The Lotus Flower And The King Dragon By Kilian

Unisex
Eau de Parfum
Year: 2015
Moderate
Sillage
Moderate
Longevity
Spring, Summer
Best Season
Casual
Best For

Fragrance Story

The Lotus Flower and the King Dragon by By Kilian is a Citrus Aromatic fragrance for women and men. The Lotus Flower and the King Dragon was launched in 2015. The nose behind this fragrance is Calice Becker.

Composition Profile

balsamic 100%

About the Perfumer

Calice Becker

Calice Becker

Calice Becker is a renowned French perfumer who has worked with major houses like Avon and Bath & Body Works. Her creations include Arquiste's Almond Suede and Indigo Smoke, as well as Avon's Far Away Gold. She is celebrated for her ability to craft both commercial and artistic fragrances with a refined, elegant touch.

Fragrance Notes

All Notes

Complete scent profile

Dragon Blood Resin Dragon Blood Resin
Citruses Citruses

Character Profile

The Alchemist Archetype: Portrait of The Lotus Flower And The King Dragon By Kilian

Essence

This person is most closely aligned with the Magician archetype-a seeker of transformation, a wielder of hidden knowledge, and a bridge between the mundane and the mystical. The fragrance The Lotus Flower and the King Dragon is a fitting emblem for them: a duality of serene transcendence (the lotus) and raw, untamed power (the dragon). They are drawn to the interplay of opposites-light and shadow, stillness and chaos-and believe in the alchemy of self-reinvention.

Style & Aesthetic

Their presence is magnetic but enigmatic. They favor rich textures and contrasts-deep silks against sharp tailoring, or something unexpectedly bold paired with monastic simplicity. Their wardrobe is an extension of their psyche: layered, symbolic, never obvious.

In art and music, they are drawn to the liminal-works that hover between dream and reality, like the films of Tarkovsky or the compositions of Arvo Pärt. They appreciate beauty that unsettles as much as it enchants.

They thrive in controlled chaos. Their living space might be minimalist yet filled with carefully curated oddities-an antique dagger next to a meditation cushion, a first edition of Thus Spoke Zarathustra beside a bottle of rare absinthe. They are drawn to ritual, whether in the form of morning tea ceremonies or late-night philosophical debates.

They are not ascetics, but neither are they slaves to indulgence. They understand pleasure as a tool for transcendence, not an end in itself.

Philosophy & Values

Their worldview is one of controlled metamorphosis. They do not merely drift through life; they sculpt it, testing the boundaries of perception and identity. They value wisdom, but not the kind found in textbooks-rather, the kind earned through lived paradoxes. To them, truth is not fixed but fluid, shaped by experience and will. They are neither purely spiritual nor purely hedonistic; they seek ecstasy in both the sacred and the profane.

Yet, this fluidity has its dangers. Their belief in transformation can slip into escapism, a refusal to ever settle into a stable self.
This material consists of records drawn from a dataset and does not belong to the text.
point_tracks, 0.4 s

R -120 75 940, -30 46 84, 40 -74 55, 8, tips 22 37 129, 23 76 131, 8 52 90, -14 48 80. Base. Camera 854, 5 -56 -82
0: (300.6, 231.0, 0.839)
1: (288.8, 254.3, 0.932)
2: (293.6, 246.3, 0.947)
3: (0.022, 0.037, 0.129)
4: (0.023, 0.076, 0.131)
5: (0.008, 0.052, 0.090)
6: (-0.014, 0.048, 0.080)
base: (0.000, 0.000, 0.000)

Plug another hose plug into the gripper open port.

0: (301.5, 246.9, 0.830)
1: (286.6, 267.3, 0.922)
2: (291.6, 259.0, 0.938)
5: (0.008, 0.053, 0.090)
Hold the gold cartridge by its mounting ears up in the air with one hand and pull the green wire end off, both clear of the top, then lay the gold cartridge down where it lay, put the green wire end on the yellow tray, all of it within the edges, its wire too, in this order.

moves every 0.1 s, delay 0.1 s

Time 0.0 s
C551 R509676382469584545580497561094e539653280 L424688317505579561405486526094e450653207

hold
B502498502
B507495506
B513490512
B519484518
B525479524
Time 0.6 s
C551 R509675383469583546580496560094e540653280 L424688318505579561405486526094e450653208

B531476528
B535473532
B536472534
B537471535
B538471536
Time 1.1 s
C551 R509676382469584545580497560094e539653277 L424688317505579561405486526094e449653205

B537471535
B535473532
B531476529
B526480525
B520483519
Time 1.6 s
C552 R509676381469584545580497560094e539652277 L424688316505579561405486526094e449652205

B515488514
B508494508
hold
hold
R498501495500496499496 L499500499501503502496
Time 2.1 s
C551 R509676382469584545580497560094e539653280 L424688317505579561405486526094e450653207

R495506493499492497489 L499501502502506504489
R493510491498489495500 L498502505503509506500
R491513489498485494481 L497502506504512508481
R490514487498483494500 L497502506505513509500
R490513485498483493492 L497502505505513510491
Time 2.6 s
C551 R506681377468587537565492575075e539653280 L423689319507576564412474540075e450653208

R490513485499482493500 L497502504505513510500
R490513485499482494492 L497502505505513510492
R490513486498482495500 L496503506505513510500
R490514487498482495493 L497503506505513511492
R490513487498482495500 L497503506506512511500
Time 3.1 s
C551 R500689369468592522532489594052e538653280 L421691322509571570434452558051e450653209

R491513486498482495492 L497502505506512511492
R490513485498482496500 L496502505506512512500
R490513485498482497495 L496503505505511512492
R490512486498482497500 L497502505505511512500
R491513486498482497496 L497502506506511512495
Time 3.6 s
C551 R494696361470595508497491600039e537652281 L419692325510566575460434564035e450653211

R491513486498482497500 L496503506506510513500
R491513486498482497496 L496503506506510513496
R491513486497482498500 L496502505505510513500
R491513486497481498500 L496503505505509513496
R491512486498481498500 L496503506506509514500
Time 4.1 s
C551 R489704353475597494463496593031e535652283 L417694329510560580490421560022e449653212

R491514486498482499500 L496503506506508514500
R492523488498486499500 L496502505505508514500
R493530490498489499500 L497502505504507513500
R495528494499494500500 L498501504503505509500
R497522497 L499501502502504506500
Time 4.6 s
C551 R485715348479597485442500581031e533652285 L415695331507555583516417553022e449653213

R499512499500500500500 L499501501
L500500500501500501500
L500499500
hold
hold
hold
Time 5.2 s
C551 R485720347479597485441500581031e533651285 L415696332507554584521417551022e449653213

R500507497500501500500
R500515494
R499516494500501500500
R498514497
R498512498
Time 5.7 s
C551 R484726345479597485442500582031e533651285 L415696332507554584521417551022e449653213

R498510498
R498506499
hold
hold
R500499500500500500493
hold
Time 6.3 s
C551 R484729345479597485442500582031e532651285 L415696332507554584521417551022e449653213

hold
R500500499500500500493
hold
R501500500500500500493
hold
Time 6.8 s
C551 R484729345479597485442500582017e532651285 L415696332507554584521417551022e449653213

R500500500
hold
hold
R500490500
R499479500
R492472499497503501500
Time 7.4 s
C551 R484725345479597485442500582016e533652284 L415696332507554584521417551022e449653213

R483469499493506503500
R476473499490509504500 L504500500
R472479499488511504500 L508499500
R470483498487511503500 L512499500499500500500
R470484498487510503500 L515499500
They may disdain convention to the point of self-sabotage, mistaking rebellion for enlightenment.

Relationships

They are intensely selective in their connections, preferring depth over breadth. Their closest relationships are with those who can match their intellectual and emotional intensity-people who are unafraid of shadows. They are not cruel, but they can be mercilessly discerning, cutting ties when they sense stagnation.

Romantically, they seek a muse and a challenger, someone who mirrors their complexity but refuses to be consumed by it. Their love is passionate but never possessive-they would rather lose a lover to truth than keep them through illusion.

Shadow

When unbalanced, the Magician becomes the Illusionist-a master of self-deception. They may manipulate others (and themselves) with half-truths, mistaking cleverness for wisdom. Their love of transformation can curdle into rootlessness, leaving them adrift in a sea of personas with no true anchor.

At their worst, they grow contemptuous of simplicity, dismissing anything that doesn’t bear the weight of their own complexity. They may isolate themselves, not out of wisdom, but out of pride.

Conclusion

This is a person who lives at the threshold of becoming. They are neither saint nor sinner, but something more volatile-a being in perpetual dialogue with their own depths. Their greatest strength is their ability to remake themselves, but their greatest peril is forgetting that even alchemists must sometimes stop and breathe.

They are the lotus and the dragon-serene yet untamed, delicate yet fierce. And in that paradox, they find their power.